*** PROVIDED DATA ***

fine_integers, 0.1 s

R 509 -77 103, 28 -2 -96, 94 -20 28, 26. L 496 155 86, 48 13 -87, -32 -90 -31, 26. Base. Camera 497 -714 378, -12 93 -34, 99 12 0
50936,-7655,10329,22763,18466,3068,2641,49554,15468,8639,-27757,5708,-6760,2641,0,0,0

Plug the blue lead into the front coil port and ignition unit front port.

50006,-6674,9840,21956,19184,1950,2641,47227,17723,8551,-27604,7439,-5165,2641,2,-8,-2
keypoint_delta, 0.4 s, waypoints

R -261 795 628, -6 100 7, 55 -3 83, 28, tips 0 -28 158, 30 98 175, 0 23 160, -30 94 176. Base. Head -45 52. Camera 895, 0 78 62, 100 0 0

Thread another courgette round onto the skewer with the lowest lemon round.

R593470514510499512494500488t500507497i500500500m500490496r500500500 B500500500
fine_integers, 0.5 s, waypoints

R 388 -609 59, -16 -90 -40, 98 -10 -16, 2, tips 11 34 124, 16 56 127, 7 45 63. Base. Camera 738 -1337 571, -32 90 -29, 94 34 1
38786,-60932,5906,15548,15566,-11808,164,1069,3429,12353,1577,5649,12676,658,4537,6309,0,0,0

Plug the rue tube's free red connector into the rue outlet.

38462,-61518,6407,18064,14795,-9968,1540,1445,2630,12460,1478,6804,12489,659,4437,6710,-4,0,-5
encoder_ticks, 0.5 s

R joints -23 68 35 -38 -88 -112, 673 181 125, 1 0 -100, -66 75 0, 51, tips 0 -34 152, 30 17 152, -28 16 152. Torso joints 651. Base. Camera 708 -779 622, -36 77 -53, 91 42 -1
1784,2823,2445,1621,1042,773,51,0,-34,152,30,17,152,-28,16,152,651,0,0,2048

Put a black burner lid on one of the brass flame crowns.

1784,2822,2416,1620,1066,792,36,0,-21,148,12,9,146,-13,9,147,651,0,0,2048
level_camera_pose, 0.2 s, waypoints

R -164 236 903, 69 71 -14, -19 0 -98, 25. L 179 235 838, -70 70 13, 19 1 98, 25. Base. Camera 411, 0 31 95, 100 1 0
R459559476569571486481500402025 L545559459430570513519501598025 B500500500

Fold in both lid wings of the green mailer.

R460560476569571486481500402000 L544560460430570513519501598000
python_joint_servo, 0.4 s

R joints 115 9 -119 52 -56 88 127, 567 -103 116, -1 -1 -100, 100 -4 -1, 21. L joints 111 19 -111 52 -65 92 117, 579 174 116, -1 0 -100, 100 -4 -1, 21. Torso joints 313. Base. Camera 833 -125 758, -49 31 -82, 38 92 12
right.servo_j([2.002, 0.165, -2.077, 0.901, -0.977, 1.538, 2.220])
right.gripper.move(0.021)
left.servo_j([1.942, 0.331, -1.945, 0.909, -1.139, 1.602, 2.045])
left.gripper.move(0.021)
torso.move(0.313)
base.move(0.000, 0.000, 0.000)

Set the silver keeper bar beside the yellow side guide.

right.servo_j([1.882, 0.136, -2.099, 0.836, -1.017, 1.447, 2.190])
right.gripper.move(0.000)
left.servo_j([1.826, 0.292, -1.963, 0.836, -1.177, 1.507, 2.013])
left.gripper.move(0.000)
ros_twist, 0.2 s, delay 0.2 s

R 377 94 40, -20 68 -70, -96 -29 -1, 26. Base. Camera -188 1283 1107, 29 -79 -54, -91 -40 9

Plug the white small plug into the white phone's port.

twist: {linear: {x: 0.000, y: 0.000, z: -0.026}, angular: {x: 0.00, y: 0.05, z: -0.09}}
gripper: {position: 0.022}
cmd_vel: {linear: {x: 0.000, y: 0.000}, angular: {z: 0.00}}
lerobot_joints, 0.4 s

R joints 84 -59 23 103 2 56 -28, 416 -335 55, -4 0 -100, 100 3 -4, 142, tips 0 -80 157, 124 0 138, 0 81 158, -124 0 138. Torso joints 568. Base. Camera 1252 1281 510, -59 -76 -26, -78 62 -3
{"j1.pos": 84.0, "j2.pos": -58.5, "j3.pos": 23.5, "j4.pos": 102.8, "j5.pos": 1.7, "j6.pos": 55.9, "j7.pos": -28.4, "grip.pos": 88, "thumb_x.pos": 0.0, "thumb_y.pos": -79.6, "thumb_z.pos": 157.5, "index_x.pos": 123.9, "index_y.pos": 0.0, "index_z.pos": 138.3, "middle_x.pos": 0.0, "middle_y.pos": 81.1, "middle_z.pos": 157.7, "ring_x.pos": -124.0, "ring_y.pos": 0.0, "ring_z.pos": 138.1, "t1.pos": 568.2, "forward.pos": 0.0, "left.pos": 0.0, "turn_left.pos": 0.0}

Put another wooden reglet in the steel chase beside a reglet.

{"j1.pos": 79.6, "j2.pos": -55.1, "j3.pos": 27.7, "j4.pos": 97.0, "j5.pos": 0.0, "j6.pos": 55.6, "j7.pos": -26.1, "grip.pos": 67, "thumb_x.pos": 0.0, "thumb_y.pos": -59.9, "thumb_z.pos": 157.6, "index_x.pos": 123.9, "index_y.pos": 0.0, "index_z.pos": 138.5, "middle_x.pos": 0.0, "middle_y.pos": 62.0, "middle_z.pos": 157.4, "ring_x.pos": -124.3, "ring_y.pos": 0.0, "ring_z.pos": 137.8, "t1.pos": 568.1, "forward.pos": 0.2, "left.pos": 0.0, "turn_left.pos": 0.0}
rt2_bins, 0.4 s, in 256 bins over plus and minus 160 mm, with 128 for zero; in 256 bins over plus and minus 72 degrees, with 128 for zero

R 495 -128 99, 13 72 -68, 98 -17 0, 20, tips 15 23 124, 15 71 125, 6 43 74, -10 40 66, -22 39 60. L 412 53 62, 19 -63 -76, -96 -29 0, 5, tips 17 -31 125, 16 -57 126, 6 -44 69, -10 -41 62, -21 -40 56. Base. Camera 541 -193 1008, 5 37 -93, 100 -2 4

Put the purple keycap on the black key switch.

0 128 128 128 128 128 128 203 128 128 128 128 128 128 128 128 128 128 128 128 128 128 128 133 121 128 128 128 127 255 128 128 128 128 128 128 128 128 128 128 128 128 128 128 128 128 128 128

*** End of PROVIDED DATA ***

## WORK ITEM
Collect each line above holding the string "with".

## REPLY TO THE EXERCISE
Thread another courgette round onto the skewer with the lowest lemon round.
rt2_bins, 0.4 s, in 256 bins over plus and minus 160 mm, with 128 for zero; in 256 bins over plus and minus 72 degrees, with 128 for zero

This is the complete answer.